Gaming techniques are also used successfully in metadata or tagging types of crowdsourcing. Dartmouth College in the US has developed a platform called ‘metadatagames.org’ where users can simply and quickly tag resources, and even join up and collaborate with other participants online (15).   Institutions that require large datasets of digital images, movies or sound, which are too big and time consuming for any small team to sift through, can send their data to the platform to be included.  Again like Old Weather above, users are given scores for each piece of media they tag.

Another good example of gamification techniques being used in metadata crowdsourcing can be found at the Museum of Design in Plastics at Bournemouth University.  Here they have developed an online game to find information on the ‘10 Most Wanted’ objects from the collection (16).    ’10 Most Wanted’ is a play on the FBI's most wanted lists where users can become Agents with the task of finding wanted information, such as designer, maker, or material.  Agents can earn extra points where they can achieve 'Special Mention' if they can add contextual stories and information about objects, and can rise from Field Agent to Special Agent based on their points score.

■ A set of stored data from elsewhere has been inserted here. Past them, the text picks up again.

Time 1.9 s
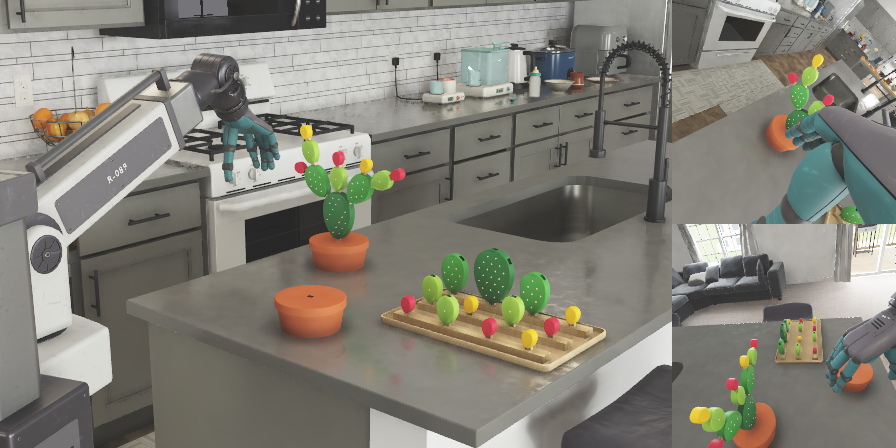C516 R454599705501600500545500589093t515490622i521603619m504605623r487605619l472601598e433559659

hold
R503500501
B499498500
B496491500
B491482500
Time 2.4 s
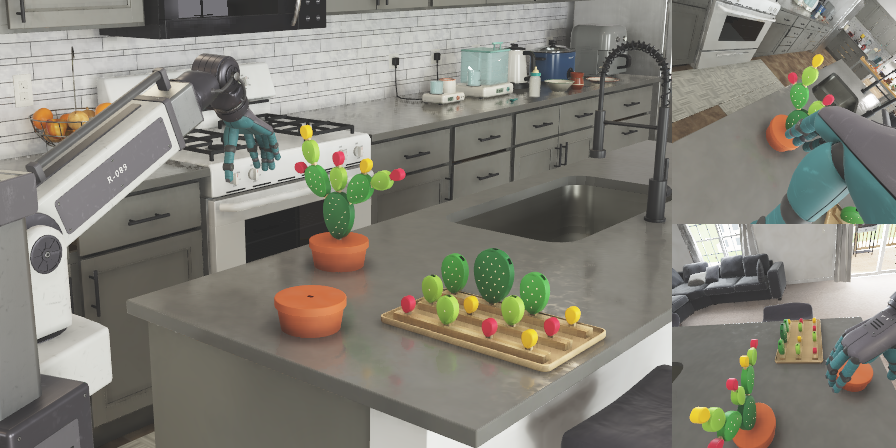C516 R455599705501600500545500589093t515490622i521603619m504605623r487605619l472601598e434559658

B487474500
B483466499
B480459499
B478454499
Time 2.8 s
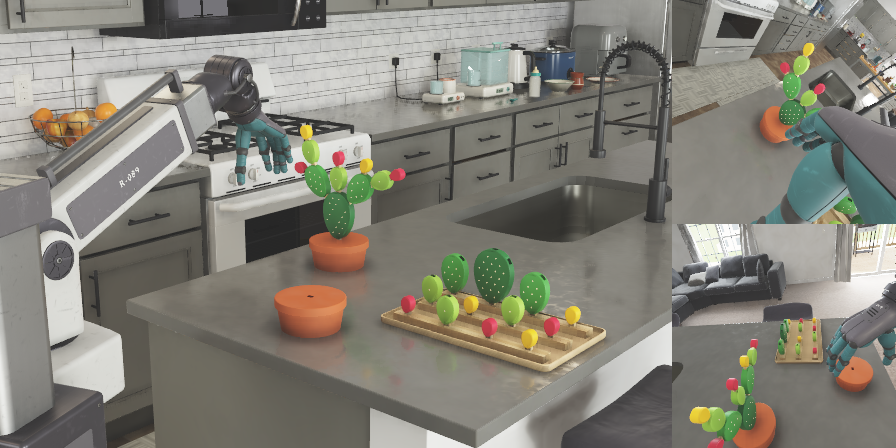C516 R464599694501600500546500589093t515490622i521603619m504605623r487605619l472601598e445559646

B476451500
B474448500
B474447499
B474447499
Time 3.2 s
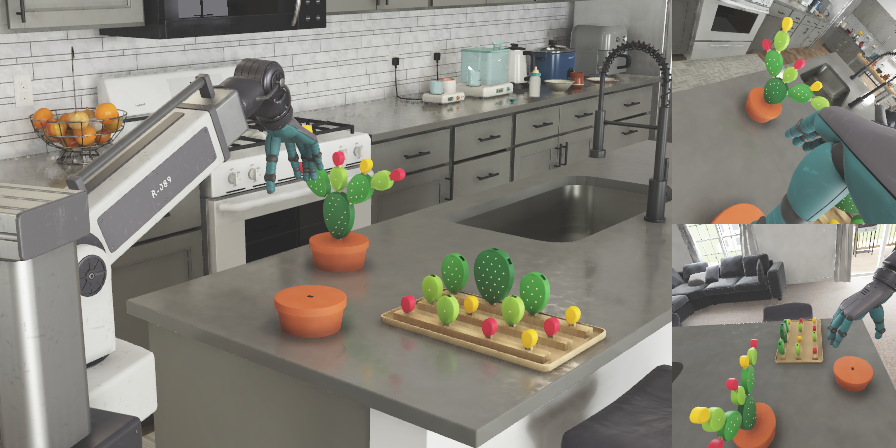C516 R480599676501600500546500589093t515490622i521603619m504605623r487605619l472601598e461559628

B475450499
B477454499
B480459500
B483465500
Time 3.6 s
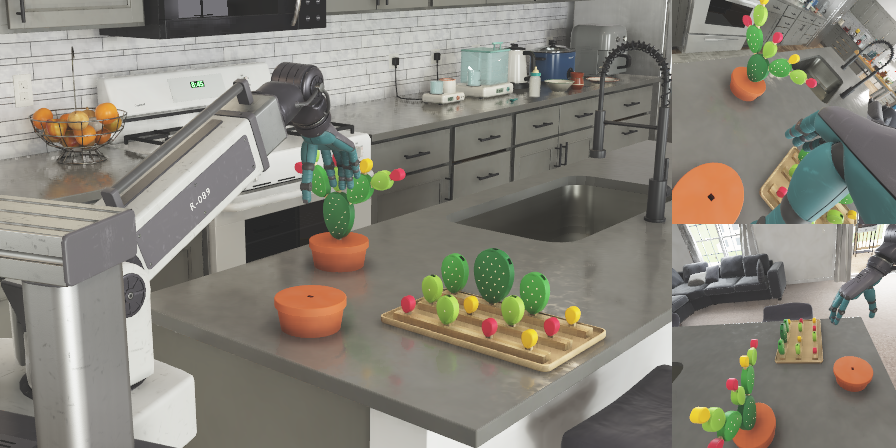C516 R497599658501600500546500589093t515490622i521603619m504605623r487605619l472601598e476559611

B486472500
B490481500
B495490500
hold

There is no doubt that this type of gamification can work well in certain types of crowdsourcing project.  However, an interesting piece of research by the Transcribing Bentham team shows that competition is a small motivational factor when compared to the sense of community, shared sense of purpose or interest in the subject matter.  The Bentham project ran a survey of their participants which showed that their users were overwhelmingly motivated by being part of a collaborative endeavour and an interest in the subject rather than any notion of competition or individual recognition (17).   That said, the project themselves did say that this may have been due in part to participants in their project not wanting to admit to themselves and others that they were motivated by the competition!  It is true however that in some situations an overly ‘gamified’ solution may put potential participants off as it may seem to trivialise their effort.  Yet, used carefully it can provide a useful means to attract and sustain the motivation of participants.


Conclusion

Crowdsourcing has fundamentally changed the way in which cultural, heritage and education organisations and collections work.  A unique combination of improved communication and social media tools, a resulting change in peoples expectations of and interactions with collections and their use of their free time,  and a rise in the creation and use of open data and resources has enabled organisations to reach out to users in new and innovative ways, to improve the management and accessibility of their collections and to share experiences, resources and information in ways that bring collections closer to users and that advance knowledge and research.

There are challenges that organisations face: such as ensuring quality, managing rights and sparking and sustaining motivation.  This paper had provided some guidance and techniques that organisations can use to mitigate these challenges, from making tasks clear and unambiguous, to good communication and, where appropriate, introducing gamification techniques to sustain motivation.   And ultimately, when organisations understand these risks and take appropriate steps to alleviate them, the benefits that crowdsourcing brings to our cultural heritage far exceeds any potential negatives.